In the context of average-reward reinforcement learning, the requirement for
oracle knowledge of the mixing time, a measure of the duration a Markov chain
under a fixed policy needs to achieve its stationary distribution-poses a
significant challenge for the global convergence of policy gradient methods.

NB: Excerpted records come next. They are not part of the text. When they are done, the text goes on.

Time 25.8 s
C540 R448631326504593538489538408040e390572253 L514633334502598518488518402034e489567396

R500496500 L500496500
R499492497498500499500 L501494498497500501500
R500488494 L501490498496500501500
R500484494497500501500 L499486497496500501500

This requirement is particularly problematic due to the difficulty and expense
of estimating mixing time in environments with large state spaces, leading to
the necessity of impractically long trajectories for effective gradient
estimation in practical applications. To address this limitation, we consider
the Multi-level Actor-Critic (MAC) framework, which incorporates a Multi-level
Monte Carlo (MLMC) gradient estimator. With our approach, we effectively
alleviate the dependency on mixing time knowledge, a first for average-reward
MDPs global convergence. Furthermore, our approach exhibits the
tightest-available dependence of $\mathcal{O}\left( \sqrt{\tau_{mix}} \right)$
relative to prior work. With a 2D gridworld goal-reaching navigation
experiment, we demonstrate that MAC achieves higher reward than a previous
PG-based method for average reward, Parameterized Policy Gradient with
Advantage Estimation (PPGAE), especially in cases with relatively small
training sample budget restricting trajectory length.

通过引入多层渐进策略梯度估计方法，解决了在平均奖励增强学习中混合时间知识的依赖性问题，并取得了比之前的基于策略梯度方法（PPGAE）更高的奖励表现。